Instance segmentation sort-of combines object detection with semantic
segmentation. While each dog, for example, is detected separately,
the output is not only a bounding-box but a more accurate, per-pixel
mask.
For introductions to object detection and semantic segmentation, you
can have a look at dnn_mmod_ex.cpp and dnn_semantic_segmentation.h,
respectively.
Instructions how to run the example:
1. Download the PASCAL VOC2012 data, and untar it somewhere.
http://host.robots.ox.ac.uk/pascal/VOC/voc2012/VOCtrainval_11-May-2012.tar
2. Build the dnn_instance_segmentation_train_ex example program.
3. Run:
./dnn_instance_segmentation_train_ex /path/to/VOC2012
4. Wait while the network is being trained.

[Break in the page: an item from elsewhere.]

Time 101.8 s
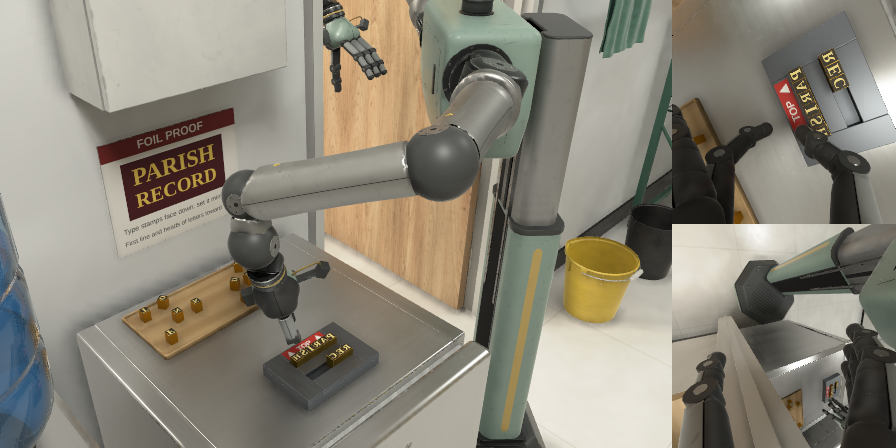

5. Build the dnn_instance_segmentation_ex example program.
6. Run:
./dnn_instance_segmentation_ex /path/to/VOC2012-or-other-images
An alternative to steps 2-4 above is to download a pre-trained network
from here: http://dlib.net/files/instance_segmentation_voc2012net.dnn
It would be a good idea to become familiar with dlib's DNN tooling before reading this
example. So you should read dnn_introduction_ex.cpp and dnn_introduction2_ex.cpp
before reading this example program.
*/
#ifndef DLIB_DNn_INSTANCE_SEGMENTATION_EX_H_
#define DLIB_DNn_INSTANCE_SEGMENTATION_EX_H_
#include <dlib/dnn.h>
// ----------------------------------------------------------------------------------------
namespace {
// Segmentation will be performed using patches having this size.
constexpr int seg_dim = 227;
}
dlib::rectangle get_cropping_rect(const dlib::rectangle& rectangle)
{
DLIB_ASSERT(!rectangle.is_empty());
const auto center_point = dlib::center(rectangle);
const auto max_dim = std::max(rectangle.width(), rectangle.height());
const auto d = static_cast<long>(std::round(max_dim / 2.0 * 1.5)); // add +50%
return dlib::rectangle(
center_point.x() - d,
center_point.y() - d,
center_point.x() + d,
center_point.y() + d
);
}
// ----------------------------------------------------------------------------------------
// The object detection network.
// Adapted from dnn_mmod_train_find_cars_ex.cpp and friends.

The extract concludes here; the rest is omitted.